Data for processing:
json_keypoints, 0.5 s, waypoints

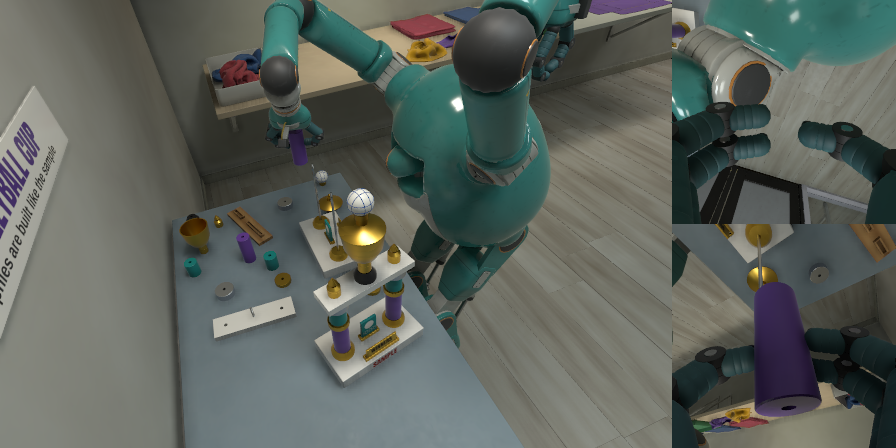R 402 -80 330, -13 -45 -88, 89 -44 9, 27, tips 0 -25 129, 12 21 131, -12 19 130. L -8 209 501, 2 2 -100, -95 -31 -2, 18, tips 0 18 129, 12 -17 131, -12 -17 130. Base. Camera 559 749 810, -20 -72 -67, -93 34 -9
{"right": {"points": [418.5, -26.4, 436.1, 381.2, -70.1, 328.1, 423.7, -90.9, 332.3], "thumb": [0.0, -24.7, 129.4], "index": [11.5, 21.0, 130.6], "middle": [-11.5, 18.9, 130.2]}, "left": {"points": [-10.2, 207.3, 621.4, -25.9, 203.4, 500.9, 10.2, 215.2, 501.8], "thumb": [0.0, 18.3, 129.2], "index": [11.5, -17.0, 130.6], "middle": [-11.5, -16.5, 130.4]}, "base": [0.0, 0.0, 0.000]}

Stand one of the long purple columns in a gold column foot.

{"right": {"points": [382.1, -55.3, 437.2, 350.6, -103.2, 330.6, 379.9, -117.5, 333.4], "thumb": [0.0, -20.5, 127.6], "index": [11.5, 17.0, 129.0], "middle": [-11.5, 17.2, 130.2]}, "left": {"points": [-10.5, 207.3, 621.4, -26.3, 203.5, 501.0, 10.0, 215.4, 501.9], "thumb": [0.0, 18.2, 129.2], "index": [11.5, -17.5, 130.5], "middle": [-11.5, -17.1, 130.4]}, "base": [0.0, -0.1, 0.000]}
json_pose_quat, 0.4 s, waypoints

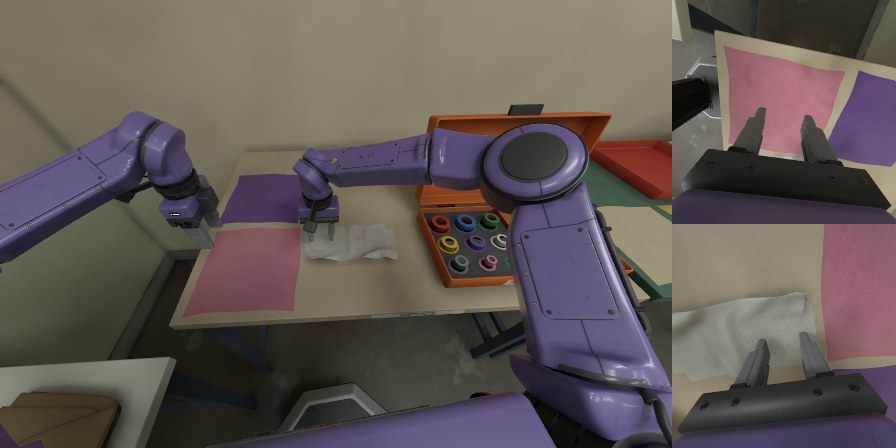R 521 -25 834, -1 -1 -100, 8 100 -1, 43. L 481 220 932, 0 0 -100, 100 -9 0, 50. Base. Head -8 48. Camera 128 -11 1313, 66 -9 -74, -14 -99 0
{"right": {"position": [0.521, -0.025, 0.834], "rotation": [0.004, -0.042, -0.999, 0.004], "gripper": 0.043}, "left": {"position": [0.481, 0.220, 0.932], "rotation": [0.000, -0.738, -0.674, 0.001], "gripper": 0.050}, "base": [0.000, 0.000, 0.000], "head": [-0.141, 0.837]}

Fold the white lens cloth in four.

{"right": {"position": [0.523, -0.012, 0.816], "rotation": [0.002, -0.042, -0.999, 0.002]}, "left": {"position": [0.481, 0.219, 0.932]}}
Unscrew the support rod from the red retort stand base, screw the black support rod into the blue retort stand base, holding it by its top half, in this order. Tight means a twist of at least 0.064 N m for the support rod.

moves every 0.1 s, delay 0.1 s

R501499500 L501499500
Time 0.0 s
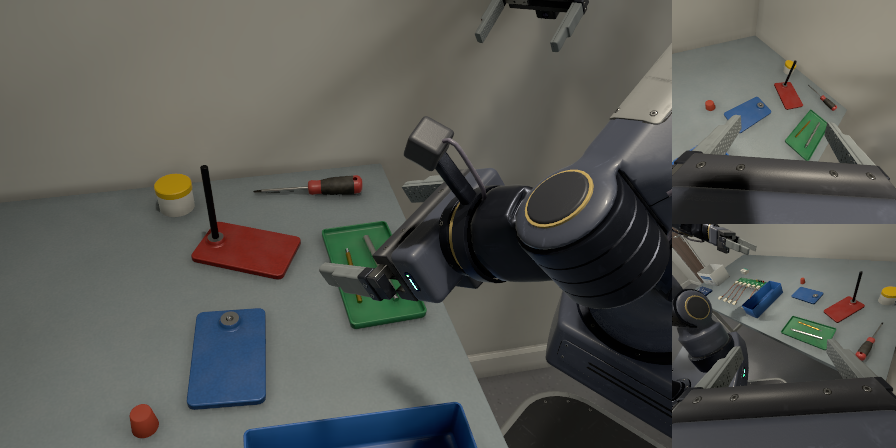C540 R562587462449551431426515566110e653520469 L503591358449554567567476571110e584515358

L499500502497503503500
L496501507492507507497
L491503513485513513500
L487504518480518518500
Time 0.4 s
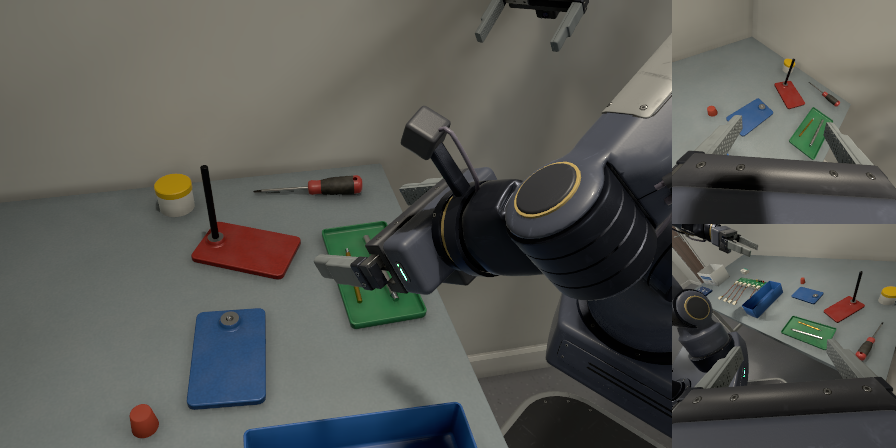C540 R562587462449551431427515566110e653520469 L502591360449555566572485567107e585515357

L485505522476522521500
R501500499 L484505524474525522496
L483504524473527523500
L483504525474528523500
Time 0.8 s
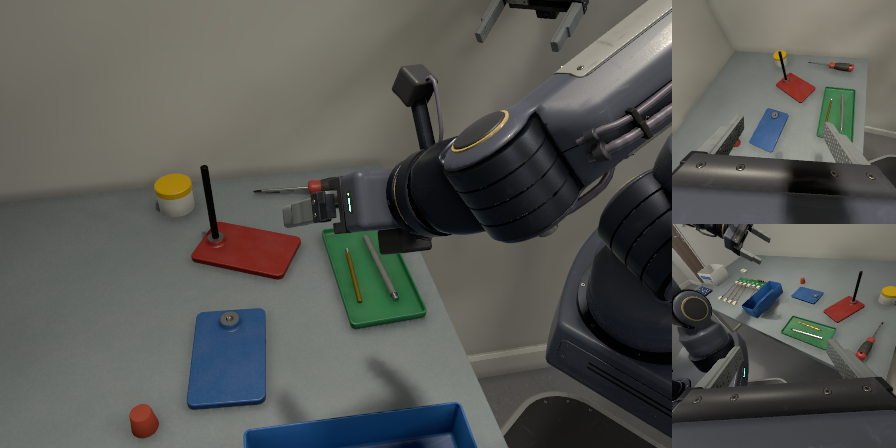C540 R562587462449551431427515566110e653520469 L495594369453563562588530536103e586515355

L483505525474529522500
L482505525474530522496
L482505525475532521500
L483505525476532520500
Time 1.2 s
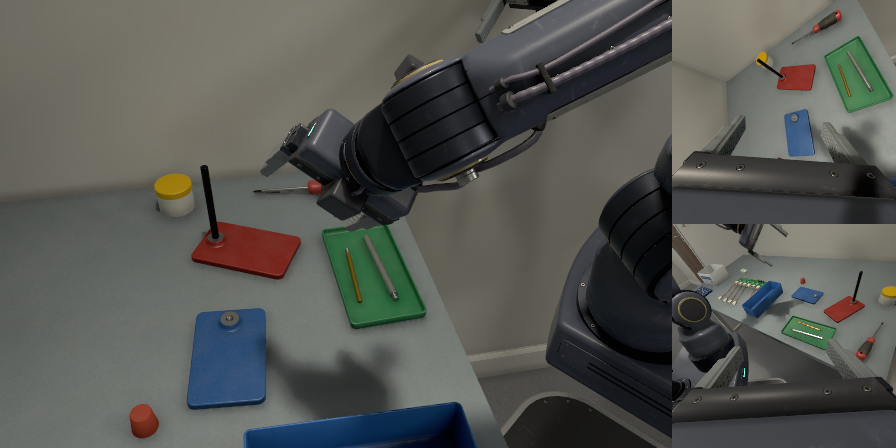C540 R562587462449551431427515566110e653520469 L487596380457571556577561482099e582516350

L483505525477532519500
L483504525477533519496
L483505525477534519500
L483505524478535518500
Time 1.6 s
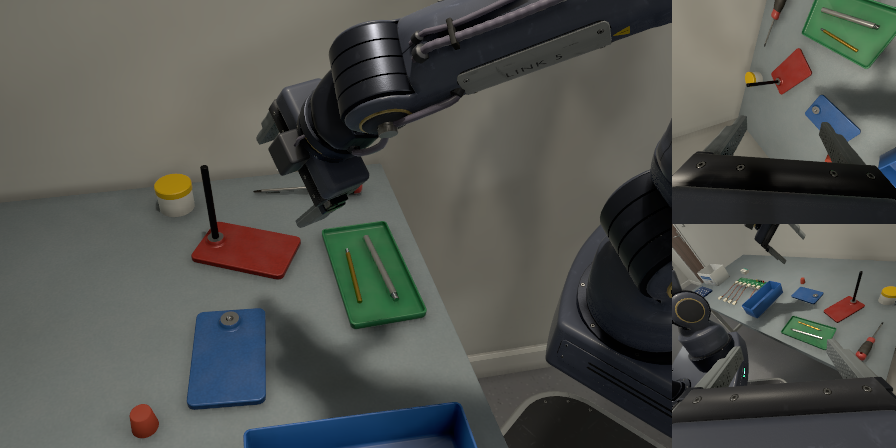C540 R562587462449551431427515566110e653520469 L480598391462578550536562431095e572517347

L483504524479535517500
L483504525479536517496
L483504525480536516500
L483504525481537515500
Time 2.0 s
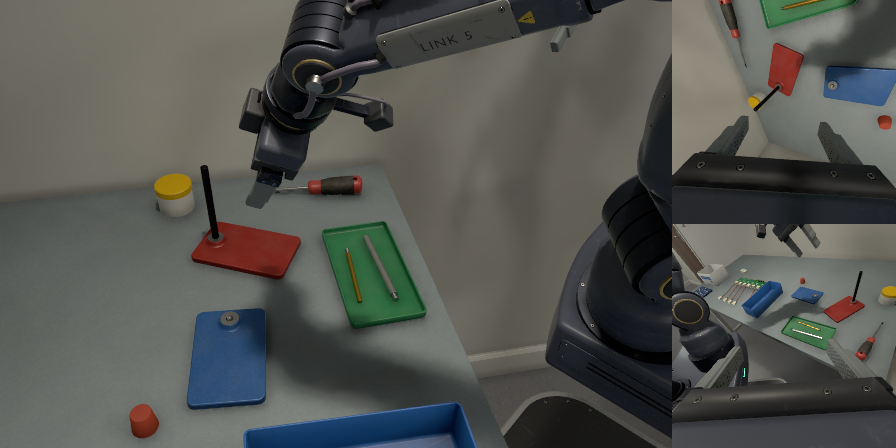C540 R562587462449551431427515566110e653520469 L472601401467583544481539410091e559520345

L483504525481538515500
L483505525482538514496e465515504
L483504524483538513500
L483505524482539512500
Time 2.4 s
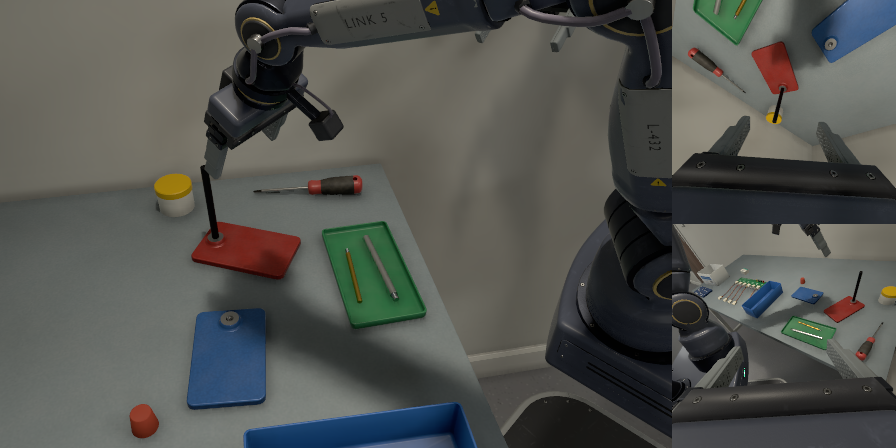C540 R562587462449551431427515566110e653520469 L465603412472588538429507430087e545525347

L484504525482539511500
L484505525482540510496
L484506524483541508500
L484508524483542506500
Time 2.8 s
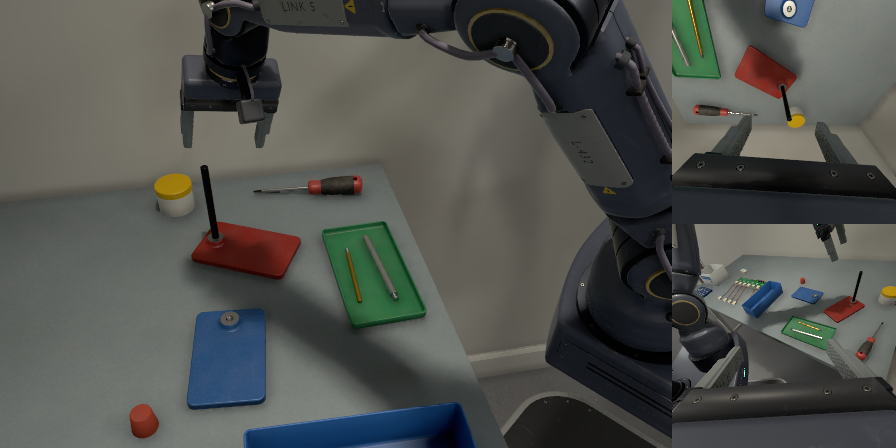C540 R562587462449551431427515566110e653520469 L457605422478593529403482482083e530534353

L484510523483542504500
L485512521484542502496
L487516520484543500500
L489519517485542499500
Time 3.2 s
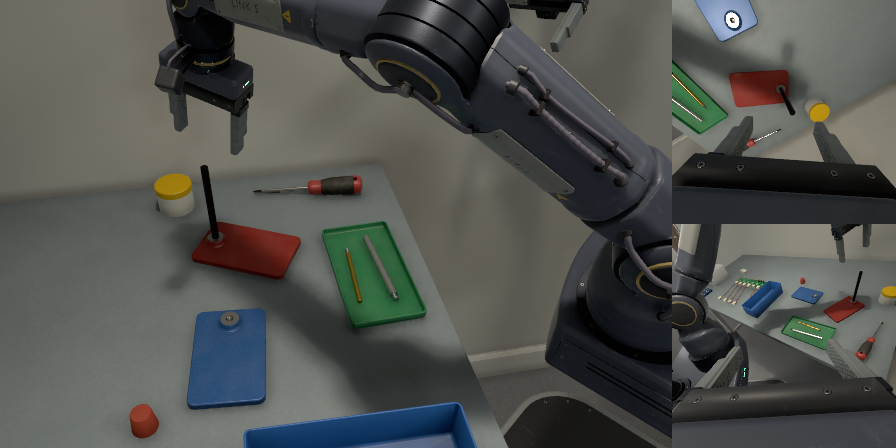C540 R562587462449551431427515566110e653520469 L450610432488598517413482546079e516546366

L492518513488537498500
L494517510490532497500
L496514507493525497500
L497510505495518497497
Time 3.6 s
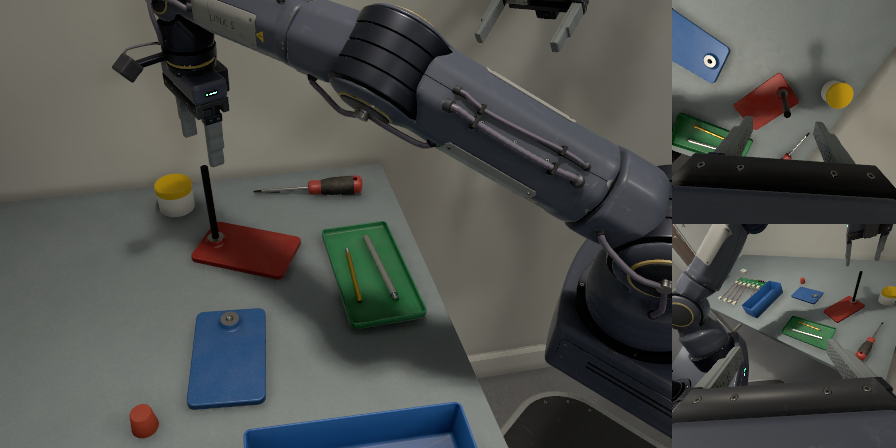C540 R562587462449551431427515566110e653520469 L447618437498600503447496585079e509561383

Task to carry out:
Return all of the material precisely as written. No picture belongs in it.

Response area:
json_keypoints, 0.5 s, waypoints

R 402 -80 330, -13 -45 -88, 89 -44 9, 27, tips 0 -25 129, 12 21 131, -12 19 130. L -8 209 501, 2 2 -100, -95 -31 -2, 18, tips 0 18 129, 12 -17 131, -12 -17 130. Base. Camera 559 749 810, -20 -72 -67, -93 34 -9
{"right": {"points": [418.5, -26.4, 436.1, 381.2, -70.1, 328.1, 423.7, -90.9, 332.3], "thumb": [0.0, -24.7, 129.4], "index": [11.5, 21.0, 130.6], "middle": [-11.5, 18.9, 130.2]}, "left": {"points": [-10.2, 207.3, 621.4, -25.9, 203.4, 500.9, 10.2, 215.2, 501.8], "thumb": [0.0, 18.3, 129.2], "index": [11.5, -17.0, 130.6], "middle": [-11.5, -16.5, 130.4]}, "base": [0.0, 0.0, 0.000]}

Stand one of the long purple columns in a gold column foot.

{"right": {"points": [382.1, -55.3, 437.2, 350.6, -103.2, 330.6, 379.9, -117.5, 333.4], "thumb": [0.0, -20.5, 127.6], "index": [11.5, 17.0, 129.0], "middle": [-11.5, 17.2, 130.2]}, "left": {"points": [-10.5, 207.3, 621.4, -26.3, 203.5, 501.0, 10.0, 215.4, 501.9], "thumb": [0.0, 18.2, 129.2], "index": [11.5, -17.5, 130.5], "middle": [-11.5, -17.1, 130.4]}, "base": [0.0, -0.1, 0.000]}
json_pose_quat, 0.4 s, waypoints

R 521 -25 834, -1 -1 -100, 8 100 -1, 43. L 481 220 932, 0 0 -100, 100 -9 0, 50. Base. Head -8 48. Camera 128 -11 1313, 66 -9 -74, -14 -99 0
{"right": {"position": [0.521, -0.025, 0.834], "rotation": [0.004, -0.042, -0.999, 0.004], "gripper": 0.043}, "left": {"position": [0.481, 0.220, 0.932], "rotation": [0.000, -0.738, -0.674, 0.001], "gripper": 0.050}, "base": [0.000, 0.000, 0.000], "head": [-0.141, 0.837]}

Fold the white lens cloth in four.

{"right": {"position": [0.523, -0.012, 0.816], "rotation": [0.002, -0.042, -0.999, 0.002]}, "left": {"position": [0.481, 0.219, 0.932]}}
Unscrew the support rod from the red retort stand base, screw the black support rod into the blue retort stand base, holding it by its top half, in this order. Tight means a twist of at least 0.064 N m for the support rod.

moves every 0.1 s, delay 0.1 s

R501499500 L501499500
Time 0.0 s
C540 R562587462449551431426515566110e653520469 L503591358449554567567476571110e584515358

L499500502497503503500
L496501507492507507497
L491503513485513513500
L487504518480518518500
Time 0.4 s
C540 R562587462449551431427515566110e653520469 L502591360449555566572485567107e585515357

L485505522476522521500
R501500499 L484505524474525522496
L483504524473527523500
L483504525474528523500
Time 0.8 s
C540 R562587462449551431427515566110e653520469 L495594369453563562588530536103e586515355

L483505525474529522500
L482505525474530522496
L482505525475532521500
L483505525476532520500
Time 1.2 s
C540 R562587462449551431427515566110e653520469 L487596380457571556577561482099e582516350

L483505525477532519500
L483504525477533519496
L483505525477534519500
L483505524478535518500
Time 1.6 s
C540 R562587462449551431427515566110e653520469 L480598391462578550536562431095e572517347

L483504524479535517500
L483504525479536517496
L483504525480536516500
L483504525481537515500
Time 2.0 s
C540 R562587462449551431427515566110e653520469 L472601401467583544481539410091e559520345

L483504525481538515500
L483505525482538514496e465515504
L483504524483538513500
L483505524482539512500
Time 2.4 s
C540 R562587462449551431427515566110e653520469 L465603412472588538429507430087e545525347

L484504525482539511500
L484505525482540510496
L484506524483541508500
L484508524483542506500
Time 2.8 s
C540 R562587462449551431427515566110e653520469 L457605422478593529403482482083e530534353

L484510523483542504500
L485512521484542502496
L487516520484543500500
L489519517485542499500
Time 3.2 s
C540 R562587462449551431427515566110e653520469 L450610432488598517413482546079e516546366

L492518513488537498500
L494517510490532497500
L496514507493525497500
L497510505495518497497
Time 3.6 s
C540 R562587462449551431427515566110e653520469 L447618437498600503447496585079e509561383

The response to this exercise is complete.